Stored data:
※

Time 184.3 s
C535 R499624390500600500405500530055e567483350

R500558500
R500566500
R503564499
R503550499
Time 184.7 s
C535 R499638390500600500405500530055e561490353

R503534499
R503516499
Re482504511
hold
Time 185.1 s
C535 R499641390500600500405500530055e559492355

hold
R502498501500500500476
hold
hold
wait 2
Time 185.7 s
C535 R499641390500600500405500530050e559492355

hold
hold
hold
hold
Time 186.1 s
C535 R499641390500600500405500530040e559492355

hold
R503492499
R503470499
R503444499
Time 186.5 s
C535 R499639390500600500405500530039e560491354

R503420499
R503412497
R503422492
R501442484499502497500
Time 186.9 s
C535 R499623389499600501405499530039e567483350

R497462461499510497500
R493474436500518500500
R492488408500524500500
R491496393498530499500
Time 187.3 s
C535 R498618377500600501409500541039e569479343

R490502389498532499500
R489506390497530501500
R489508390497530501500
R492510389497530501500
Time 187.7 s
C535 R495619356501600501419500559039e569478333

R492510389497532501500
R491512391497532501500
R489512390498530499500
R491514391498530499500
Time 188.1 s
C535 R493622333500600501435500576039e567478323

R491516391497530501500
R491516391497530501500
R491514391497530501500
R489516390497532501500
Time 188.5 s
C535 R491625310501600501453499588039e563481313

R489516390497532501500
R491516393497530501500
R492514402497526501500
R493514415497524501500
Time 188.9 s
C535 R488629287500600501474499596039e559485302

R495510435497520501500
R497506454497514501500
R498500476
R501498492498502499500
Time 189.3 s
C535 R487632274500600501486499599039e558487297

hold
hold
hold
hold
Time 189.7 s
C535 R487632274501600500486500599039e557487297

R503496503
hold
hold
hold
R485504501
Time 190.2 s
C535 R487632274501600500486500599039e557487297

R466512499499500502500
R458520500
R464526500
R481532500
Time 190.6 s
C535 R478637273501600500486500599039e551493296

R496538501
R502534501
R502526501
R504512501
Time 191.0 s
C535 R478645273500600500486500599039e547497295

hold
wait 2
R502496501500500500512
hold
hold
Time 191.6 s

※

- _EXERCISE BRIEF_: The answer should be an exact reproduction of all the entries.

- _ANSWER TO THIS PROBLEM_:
Time 184.3 s
C535 R499624390500600500405500530055e567483350

R500558500
R500566500
R503564499
R503550499
Time 184.7 s
C535 R499638390500600500405500530055e561490353

R503534499
R503516499
Re482504511
hold
Time 185.1 s
C535 R499641390500600500405500530055e559492355

hold
R502498501500500500476
hold
hold
wait 2
Time 185.7 s
C535 R499641390500600500405500530050e559492355

hold
hold
hold
hold
Time 186.1 s
C535 R499641390500600500405500530040e559492355

hold
R503492499
R503470499
R503444499
Time 186.5 s
C535 R499639390500600500405500530039e560491354

R503420499
R503412497
R503422492
R501442484499502497500
Time 186.9 s
C535 R499623389499600501405499530039e567483350

R497462461499510497500
R493474436500518500500
R492488408500524500500
R491496393498530499500
Time 187.3 s
C535 R498618377500600501409500541039e569479343

R490502389498532499500
R489506390497530501500
R489508390497530501500
R492510389497530501500
Time 187.7 s
C535 R495619356501600501419500559039e569478333

R492510389497532501500
R491512391497532501500
R489512390498530499500
R491514391498530499500
Time 188.1 s
C535 R493622333500600501435500576039e567478323

R491516391497530501500
R491516391497530501500
R491514391497530501500
R489516390497532501500
Time 188.5 s
C535 R491625310501600501453499588039e563481313

R489516390497532501500
R491516393497530501500
R492514402497526501500
R493514415497524501500
Time 188.9 s
C535 R488629287500600501474499596039e559485302

R495510435497520501500
R497506454497514501500
R498500476
R501498492498502499500
Time 189.3 s
C535 R487632274500600501486499599039e558487297

hold
hold
hold
hold
Time 189.7 s
C535 R487632274501600500486500599039e557487297

R503496503
hold
hold
hold
R485504501
Time 190.2 s
C535 R487632274501600500486500599039e557487297

R466512499499500502500
R458520500
R464526500
R481532500
Time 190.6 s
C535 R478637273501600500486500599039e551493296

R496538501
R502534501
R502526501
R504512501
Time 191.0 s
C535 R478645273500600500486500599039e547497295

hold
wait 2
R502496501500500500512
hold
hold
Time 191.6 s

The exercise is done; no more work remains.